LACSD - Even Zero Water Usage Still Produces a $120+ Monthly Bill.
LACSD is funded by ratepayers, but its Board is elected by registered voters within the District - not by ratepayer accounts. That distinction matters. Incidentally, since 2010, no Board member has been elected by the registered voters; each has instead been appointed (hand-picked) by the existing Board. Furthermore, residents should not expect the local newspaper to meaningfully alert the public about these elections; its coverage appears to favor the existing status quo. LACSD’s own election page states that the District is governed by a locally elected five-member Board consisting of individuals registered to vote within the District’s boundaries.
A homeowner may pay the LACSD bill every month and still have no direct vote in LACSD Board elections if that homeowner is not registered to vote within the District. At the same time, a registered voter living within the District may vote in LACSD Board elections even if that person is not the account-holder responsible for paying the LACSD bill.

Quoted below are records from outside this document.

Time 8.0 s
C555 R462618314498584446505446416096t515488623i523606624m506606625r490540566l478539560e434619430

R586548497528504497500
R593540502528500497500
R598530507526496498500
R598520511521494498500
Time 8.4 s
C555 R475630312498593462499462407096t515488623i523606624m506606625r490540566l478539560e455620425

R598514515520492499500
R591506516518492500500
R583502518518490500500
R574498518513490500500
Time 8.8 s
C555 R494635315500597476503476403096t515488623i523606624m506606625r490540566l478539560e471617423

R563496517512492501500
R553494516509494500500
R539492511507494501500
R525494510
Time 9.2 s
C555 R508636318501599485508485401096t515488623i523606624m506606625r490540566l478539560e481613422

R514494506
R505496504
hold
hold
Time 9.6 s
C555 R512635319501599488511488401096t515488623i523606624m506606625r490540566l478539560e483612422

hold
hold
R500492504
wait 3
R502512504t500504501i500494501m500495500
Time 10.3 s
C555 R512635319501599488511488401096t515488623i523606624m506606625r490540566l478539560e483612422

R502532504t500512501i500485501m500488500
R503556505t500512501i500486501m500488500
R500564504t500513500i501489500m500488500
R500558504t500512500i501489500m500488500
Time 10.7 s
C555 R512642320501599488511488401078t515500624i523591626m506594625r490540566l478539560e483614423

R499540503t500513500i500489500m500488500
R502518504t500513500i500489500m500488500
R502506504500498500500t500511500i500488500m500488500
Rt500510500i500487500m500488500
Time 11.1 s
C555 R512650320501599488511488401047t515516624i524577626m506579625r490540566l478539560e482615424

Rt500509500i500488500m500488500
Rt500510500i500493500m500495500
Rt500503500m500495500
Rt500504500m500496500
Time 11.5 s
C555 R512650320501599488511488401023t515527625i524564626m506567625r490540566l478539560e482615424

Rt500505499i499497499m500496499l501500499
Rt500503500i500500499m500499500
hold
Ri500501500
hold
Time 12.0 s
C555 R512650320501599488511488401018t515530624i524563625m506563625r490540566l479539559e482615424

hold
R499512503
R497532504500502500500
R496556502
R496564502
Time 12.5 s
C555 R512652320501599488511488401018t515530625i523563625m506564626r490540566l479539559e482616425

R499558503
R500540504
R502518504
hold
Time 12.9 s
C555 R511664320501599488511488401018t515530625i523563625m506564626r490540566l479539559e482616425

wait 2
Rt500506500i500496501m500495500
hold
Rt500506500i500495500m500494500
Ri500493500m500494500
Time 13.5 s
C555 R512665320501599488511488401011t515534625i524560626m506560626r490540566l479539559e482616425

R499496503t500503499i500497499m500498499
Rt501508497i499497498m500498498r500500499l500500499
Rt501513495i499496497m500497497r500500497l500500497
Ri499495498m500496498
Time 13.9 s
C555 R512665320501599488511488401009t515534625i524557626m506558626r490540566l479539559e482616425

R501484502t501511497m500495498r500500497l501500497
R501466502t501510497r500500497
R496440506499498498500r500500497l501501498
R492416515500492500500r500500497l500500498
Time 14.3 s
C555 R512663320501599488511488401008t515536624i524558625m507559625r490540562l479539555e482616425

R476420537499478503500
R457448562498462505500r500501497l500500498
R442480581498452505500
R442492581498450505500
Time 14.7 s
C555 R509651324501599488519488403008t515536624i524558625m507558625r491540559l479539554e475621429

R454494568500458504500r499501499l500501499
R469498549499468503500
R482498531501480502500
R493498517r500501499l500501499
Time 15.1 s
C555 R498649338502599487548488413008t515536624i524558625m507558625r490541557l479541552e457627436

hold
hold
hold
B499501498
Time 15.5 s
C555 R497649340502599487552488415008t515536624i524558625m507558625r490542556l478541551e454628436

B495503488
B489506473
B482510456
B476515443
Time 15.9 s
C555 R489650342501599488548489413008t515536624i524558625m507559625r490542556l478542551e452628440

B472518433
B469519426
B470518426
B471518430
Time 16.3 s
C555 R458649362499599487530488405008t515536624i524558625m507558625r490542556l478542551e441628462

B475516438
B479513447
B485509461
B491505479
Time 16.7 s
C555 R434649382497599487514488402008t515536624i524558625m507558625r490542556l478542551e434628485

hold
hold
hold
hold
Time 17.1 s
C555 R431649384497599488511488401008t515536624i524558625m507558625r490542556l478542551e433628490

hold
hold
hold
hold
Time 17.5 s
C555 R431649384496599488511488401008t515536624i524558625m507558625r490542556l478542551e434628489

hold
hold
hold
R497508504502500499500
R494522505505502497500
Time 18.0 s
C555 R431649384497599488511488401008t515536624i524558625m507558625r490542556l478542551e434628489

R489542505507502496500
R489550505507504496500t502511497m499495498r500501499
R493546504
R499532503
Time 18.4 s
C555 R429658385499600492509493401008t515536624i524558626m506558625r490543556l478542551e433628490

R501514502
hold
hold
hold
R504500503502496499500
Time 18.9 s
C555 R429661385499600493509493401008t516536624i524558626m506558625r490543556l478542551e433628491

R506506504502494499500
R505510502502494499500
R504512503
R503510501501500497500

The result is a mismatch between financial responsibility and electoral control. Ratepayers bear the cost of LACSD’s decisions through monthly water and sewer bills, fixed charges, rate increases, capital projects, staffing costs, debt, and long-term infrastructure commitments. But the voting structure does not give each ratepayer account an independent vote over the District’s management.
That matters because LACSD ratepayers are a captive audience. They cannot choose another water or sewer provider. They cannot negotiate fixed monthly charges. They cannot avoid the sewer charge by using less water.
This is not simply a billing issue. It is a governance issue.
LACSD’s decisions must be judged by a simple standard: do they protect the ratepayers who fund the system?
A Lake Arrowhead homeowner recently shared their monthly LACSD bill with us. The bill shows something every ratepayer should understand: even when the meter shows no water usage at all, the homeowner was still billed $121.39.
The bill shows the current meter read and previous meter read were both 1108, meaning the recorded water usage was 0. Yet the bill still charged $57.20 for “Water Usage” listed as Fixed, plus $64.19 for sewer, for total current charges of $121.39.
This is not an accident. LACSD’s own website explains that monthly bills include both water-use charges and fixed monthly service charges. It also states that “all customers are charged a base fixed monthly rate, regardless of water usage,” and that the base monthly fee funds infrastructure needed to keep the system operational.
That may explain the charge. It does not end the discussion.
The practical effect is simple: Lake Arrowhead homeowners are paying substantial monthly charges before they use a single drop of water. For second-home owners, seniors, fixed-income residents, and families trying to conserve, the message is clear: conservation may reduce usage charges, but it does not protect ratepayers from fixed fees.
The homeowner’s bill also states: “This bill includes a Board approved rate increase that went into effect 4/1/2026.” That means the Board’s rate decisions are directly hitting monthly household bills.
This is especially concerning because LACSD’s own budget materials show rising costs. The District’s Fiscal Years 2024–25 and 2025–26 budget states that Districtwide total expenses were budgeted at $20.8 million for 2024–25 and $21.7 million for 2025–26, reflecting increases of 8.1% and 4.4%, respectively. The same budget also states that operating personnel expense increased, with 2025–26 operating personnel expense budgeted at $9.7 million.
That is why Board accountability matters.
Every rate increase, every capital project, every staffing decision, every contract, and every long-term infrastructure commitment ultimately flows back to the monthly bills paid by Lake Arrowhead ratepayers. When spending increases, fees increase. When fixed charges rise, even zero-usage households still pay more.
The public should be asking basic questions:
· Why are fixed charges so high?
· What specific costs are driving the increases?
· What spending has the Board approved that could have been delayed, reduced, or avoided?
· How much of the ratepayer burden is tied to capital projects, debt, staffing, benefits, outside consultants, and long-term commitments?
· And most importantly: who on the Board is pushing back on behalf of the ratepayers?
The solution is straightforward: LACSD’s Board of Directors must make the well-being of ratepayers its controlling priority. If a proposed action, contract, project, expenditure, staffing decision, or rate increase does not primarily benefit the ratepayers who fund the District, then LACSD should not be acting in that regard.
Lake Arrowhead needs a Board that directs management to operate under that standard: ratepayer benefit first, spending discipline second, and no public-dollar commitment unless the ratepayer is the primary beneficiary.
A $121.39 bill with zero water usage should be a wake-up call. The issue is not just how much water we use. The issue is how much LACSD spends - and whether that spending is being managed for the benefit of the ratepayers who are forced to pay the bill.